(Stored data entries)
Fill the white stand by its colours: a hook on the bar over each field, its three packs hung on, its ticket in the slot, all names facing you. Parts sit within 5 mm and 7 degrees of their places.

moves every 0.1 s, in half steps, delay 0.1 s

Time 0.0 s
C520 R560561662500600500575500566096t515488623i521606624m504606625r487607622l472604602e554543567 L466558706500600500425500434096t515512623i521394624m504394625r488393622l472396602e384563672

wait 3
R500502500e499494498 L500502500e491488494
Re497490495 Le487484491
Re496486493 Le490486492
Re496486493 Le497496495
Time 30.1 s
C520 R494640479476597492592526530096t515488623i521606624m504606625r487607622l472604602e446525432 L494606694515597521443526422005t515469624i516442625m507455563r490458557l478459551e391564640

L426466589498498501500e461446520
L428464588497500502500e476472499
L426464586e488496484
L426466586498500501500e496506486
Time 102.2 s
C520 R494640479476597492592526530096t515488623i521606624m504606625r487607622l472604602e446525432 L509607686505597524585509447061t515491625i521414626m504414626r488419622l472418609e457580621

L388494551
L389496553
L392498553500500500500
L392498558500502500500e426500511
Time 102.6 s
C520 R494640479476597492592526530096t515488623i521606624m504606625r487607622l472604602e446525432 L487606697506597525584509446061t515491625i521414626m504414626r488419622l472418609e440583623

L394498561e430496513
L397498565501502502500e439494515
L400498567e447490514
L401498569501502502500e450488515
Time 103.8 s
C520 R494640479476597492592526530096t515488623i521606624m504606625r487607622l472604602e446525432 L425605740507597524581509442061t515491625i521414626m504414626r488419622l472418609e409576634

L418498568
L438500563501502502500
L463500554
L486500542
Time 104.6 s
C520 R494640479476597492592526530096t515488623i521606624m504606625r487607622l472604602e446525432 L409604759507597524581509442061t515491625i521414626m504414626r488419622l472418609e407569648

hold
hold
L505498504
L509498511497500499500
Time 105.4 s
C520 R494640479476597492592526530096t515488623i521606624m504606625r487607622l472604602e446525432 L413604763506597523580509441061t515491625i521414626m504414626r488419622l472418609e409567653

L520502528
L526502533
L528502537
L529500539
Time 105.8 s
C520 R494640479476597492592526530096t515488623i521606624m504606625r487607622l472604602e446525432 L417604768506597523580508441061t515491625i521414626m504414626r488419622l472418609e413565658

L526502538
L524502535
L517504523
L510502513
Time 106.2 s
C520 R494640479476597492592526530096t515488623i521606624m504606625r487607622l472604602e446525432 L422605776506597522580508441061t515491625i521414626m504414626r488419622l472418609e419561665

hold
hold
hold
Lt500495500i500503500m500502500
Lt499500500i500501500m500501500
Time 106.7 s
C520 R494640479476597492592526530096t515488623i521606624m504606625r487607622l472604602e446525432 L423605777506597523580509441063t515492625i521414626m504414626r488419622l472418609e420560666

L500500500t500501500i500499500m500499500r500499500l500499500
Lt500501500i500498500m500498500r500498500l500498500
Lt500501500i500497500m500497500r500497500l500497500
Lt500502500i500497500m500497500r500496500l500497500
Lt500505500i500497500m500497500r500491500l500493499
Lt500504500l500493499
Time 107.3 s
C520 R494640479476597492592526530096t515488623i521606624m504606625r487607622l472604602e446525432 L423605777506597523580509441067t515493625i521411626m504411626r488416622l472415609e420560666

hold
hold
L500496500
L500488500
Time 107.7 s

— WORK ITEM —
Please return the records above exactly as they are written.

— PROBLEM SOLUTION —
Fill the white stand by its colours: a hook on the bar over each field, its three packs hung on, its ticket in the slot, all names facing you. Parts sit within 5 mm and 7 degrees of their places.

moves every 0.1 s, in half steps, delay 0.1 s

Time 0.0 s
C520 R560561662500600500575500566096t515488623i521606624m504606625r487607622l472604602e554543567 L466558706500600500425500434096t515512623i521394624m504394625r488393622l472396602e384563672

wait 3
R500502500e499494498 L500502500e491488494
Re497490495 Le487484491
Re496486493 Le490486492
Re496486493 Le497496495
Time 30.1 s
C520 R494640479476597492592526530096t515488623i521606624m504606625r487607622l472604602e446525432 L494606694515597521443526422005t515469624i516442625m507455563r490458557l478459551e391564640

L426466589498498501500e461446520
L428464588497500502500e476472499
L426464586e488496484
L426466586498500501500e496506486
Time 102.2 s
C520 R494640479476597492592526530096t515488623i521606624m504606625r487607622l472604602e446525432 L509607686505597524585509447061t515491625i521414626m504414626r488419622l472418609e457580621

L388494551
L389496553
L392498553500500500500
L392498558500502500500e426500511
Time 102.6 s
C520 R494640479476597492592526530096t515488623i521606624m504606625r487607622l472604602e446525432 L487606697506597525584509446061t515491625i521414626m504414626r488419622l472418609e440583623

L394498561e430496513
L397498565501502502500e439494515
L400498567e447490514
L401498569501502502500e450488515
Time 103.8 s
C520 R494640479476597492592526530096t515488623i521606624m504606625r487607622l472604602e446525432 L425605740507597524581509442061t515491625i521414626m504414626r488419622l472418609e409576634

L418498568
L438500563501502502500
L463500554
L486500542
Time 104.6 s
C520 R494640479476597492592526530096t515488623i521606624m504606625r487607622l472604602e446525432 L409604759507597524581509442061t515491625i521414626m504414626r488419622l472418609e407569648

hold
hold
L505498504
L509498511497500499500
Time 105.4 s
C520 R494640479476597492592526530096t515488623i521606624m504606625r487607622l472604602e446525432 L413604763506597523580509441061t515491625i521414626m504414626r488419622l472418609e409567653

L520502528
L526502533
L528502537
L529500539
Time 105.8 s
C520 R494640479476597492592526530096t515488623i521606624m504606625r487607622l472604602e446525432 L417604768506597523580508441061t515491625i521414626m504414626r488419622l472418609e413565658

L526502538
L524502535
L517504523
L510502513
Time 106.2 s
C520 R494640479476597492592526530096t515488623i521606624m504606625r487607622l472604602e446525432 L422605776506597522580508441061t515491625i521414626m504414626r488419622l472418609e419561665

hold
hold
hold
Lt500495500i500503500m500502500
Lt499500500i500501500m500501500
Time 106.7 s
C520 R494640479476597492592526530096t515488623i521606624m504606625r487607622l472604602e446525432 L423605777506597523580509441063t515492625i521414626m504414626r488419622l472418609e420560666

L500500500t500501500i500499500m500499500r500499500l500499500
Lt500501500i500498500m500498500r500498500l500498500
Lt500501500i500497500m500497500r500497500l500497500
Lt500502500i500497500m500497500r500496500l500497500
Lt500505500i500497500m500497500r500491500l500493499
Lt500504500l500493499
Time 107.3 s
C520 R494640479476597492592526530096t515488623i521606624m504606625r487607622l472604602e446525432 L423605777506597523580509441067t515493625i521411626m504411626r488416622l472415609e420560666

hold
hold
L500496500
L500488500
Time 107.7 s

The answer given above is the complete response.